Assassination Attempt and the Destruction of NAFDAC Properties
People were making millions of naira from the drug trafficking business in Nigeria. For example in Kano state, fake drugs worth over £140,000 were confiscated. For this reason, Dora developed enemies within the country. She and her family were constantly under death threats, together with her colleagues. In December 2003, there was an attempt on her life by hired assassins. They shot at her car on the way to the East. One bullet narrowly missed her skull by going through her headscarf. Therefore, she had to move around with heavily armed security men in order to do her work efficiently.
NAFDAC buildings also got their fair share of destruction. In March 2004, the building that housed her office in Lagos got torched by arsonists. All these things though they were tough, didn’t make her lose her resolve to bring sanity to the drug industry.
Ministerial Role and Politics
In 2008, President Yar’adua appointed Professor Dora Akunyili as minister of information and communications. During her time as minister, she launched a rebranding campaign for the country known as “Nigeria, Good People, Great Nation”. Changing the Nigerian narrative of corruption and bad governance was close to her heart. She also stood her ground at a time when the nation was in turmoil during the illness of President Yar’adua. Dora made this known through a written memo to the Federal Executive council on February 4th 2010. She insisted Vice President Goodluck Jonathan be appointed as Acting President while the President was on sick leave. This did not sit well with most of her ministerial colleagues but she insisted she had to do what was right.
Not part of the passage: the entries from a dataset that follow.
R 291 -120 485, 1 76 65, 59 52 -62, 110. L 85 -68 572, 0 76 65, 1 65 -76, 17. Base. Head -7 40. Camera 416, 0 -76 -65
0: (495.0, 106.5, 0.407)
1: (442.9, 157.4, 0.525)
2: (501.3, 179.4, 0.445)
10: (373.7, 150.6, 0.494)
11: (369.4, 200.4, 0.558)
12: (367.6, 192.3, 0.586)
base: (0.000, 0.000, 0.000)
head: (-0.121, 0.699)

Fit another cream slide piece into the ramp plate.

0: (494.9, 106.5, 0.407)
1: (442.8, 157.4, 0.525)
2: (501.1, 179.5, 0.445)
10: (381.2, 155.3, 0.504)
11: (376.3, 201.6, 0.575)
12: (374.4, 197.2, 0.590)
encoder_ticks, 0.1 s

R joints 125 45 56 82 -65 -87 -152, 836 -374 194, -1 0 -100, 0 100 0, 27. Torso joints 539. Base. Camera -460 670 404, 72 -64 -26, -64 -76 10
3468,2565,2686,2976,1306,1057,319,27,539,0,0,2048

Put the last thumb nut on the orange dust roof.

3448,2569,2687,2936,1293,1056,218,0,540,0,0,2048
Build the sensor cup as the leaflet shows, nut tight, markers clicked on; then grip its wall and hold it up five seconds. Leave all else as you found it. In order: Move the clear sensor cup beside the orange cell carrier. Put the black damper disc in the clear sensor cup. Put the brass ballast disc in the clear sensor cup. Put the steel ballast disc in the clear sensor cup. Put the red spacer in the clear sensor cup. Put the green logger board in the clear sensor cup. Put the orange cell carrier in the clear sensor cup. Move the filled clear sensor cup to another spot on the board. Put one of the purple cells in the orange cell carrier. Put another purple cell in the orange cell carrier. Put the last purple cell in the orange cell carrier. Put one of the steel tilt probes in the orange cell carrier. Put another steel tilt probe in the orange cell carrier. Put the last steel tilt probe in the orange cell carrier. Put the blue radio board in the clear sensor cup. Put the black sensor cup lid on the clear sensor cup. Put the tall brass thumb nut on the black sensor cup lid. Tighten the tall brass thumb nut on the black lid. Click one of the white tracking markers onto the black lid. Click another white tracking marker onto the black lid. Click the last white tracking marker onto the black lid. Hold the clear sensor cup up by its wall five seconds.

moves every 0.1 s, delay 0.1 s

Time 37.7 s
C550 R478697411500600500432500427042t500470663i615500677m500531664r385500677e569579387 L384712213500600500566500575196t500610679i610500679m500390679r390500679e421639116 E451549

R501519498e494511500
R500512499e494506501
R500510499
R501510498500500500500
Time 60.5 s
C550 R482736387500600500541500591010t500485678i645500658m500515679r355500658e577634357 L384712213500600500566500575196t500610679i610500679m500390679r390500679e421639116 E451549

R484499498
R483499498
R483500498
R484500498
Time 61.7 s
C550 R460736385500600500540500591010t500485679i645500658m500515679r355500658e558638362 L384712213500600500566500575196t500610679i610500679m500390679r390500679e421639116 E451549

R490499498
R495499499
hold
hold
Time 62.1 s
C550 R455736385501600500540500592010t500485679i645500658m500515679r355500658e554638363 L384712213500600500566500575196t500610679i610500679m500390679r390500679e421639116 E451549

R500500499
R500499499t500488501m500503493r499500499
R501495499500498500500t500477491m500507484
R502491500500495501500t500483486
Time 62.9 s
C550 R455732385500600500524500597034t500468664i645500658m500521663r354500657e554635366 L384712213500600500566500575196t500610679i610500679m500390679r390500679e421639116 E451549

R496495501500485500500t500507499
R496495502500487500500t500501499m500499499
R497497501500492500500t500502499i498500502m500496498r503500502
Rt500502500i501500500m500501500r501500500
She resigned her ministerial role in 2010 to contest the Senate election for Anambra Central Senatorial district. Unfortunately, she lost the election to Chris Ngige. After this she left public service.
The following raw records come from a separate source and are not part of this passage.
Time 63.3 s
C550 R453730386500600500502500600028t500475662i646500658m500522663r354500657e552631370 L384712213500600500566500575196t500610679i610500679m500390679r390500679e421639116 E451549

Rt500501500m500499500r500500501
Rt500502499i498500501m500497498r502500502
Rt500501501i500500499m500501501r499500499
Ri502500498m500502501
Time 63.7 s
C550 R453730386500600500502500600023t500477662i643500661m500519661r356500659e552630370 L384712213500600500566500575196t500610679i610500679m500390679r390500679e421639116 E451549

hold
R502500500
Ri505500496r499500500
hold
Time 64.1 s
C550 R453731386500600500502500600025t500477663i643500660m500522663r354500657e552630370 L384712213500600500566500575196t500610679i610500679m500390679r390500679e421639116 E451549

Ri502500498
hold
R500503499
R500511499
After Dora Akunyili left public office, she continued to go on routine medical checkups. A few years later reports came out that she was ill and admitted in the United States. Dora was diagnosed with Uterine cancer which she battled for a while. She died on the 7th of June 2014 in a hospital in India.
Dora made an impact in the a government agency that was hardly known to anyone. She always admitted she didn’t know how tough the job was. Her life was one dedicated to public service for the good of Nigeria. Throughout her lifetime she won over 820 awards. Two years after her death, her husband discovered another box with over 150 award plaques.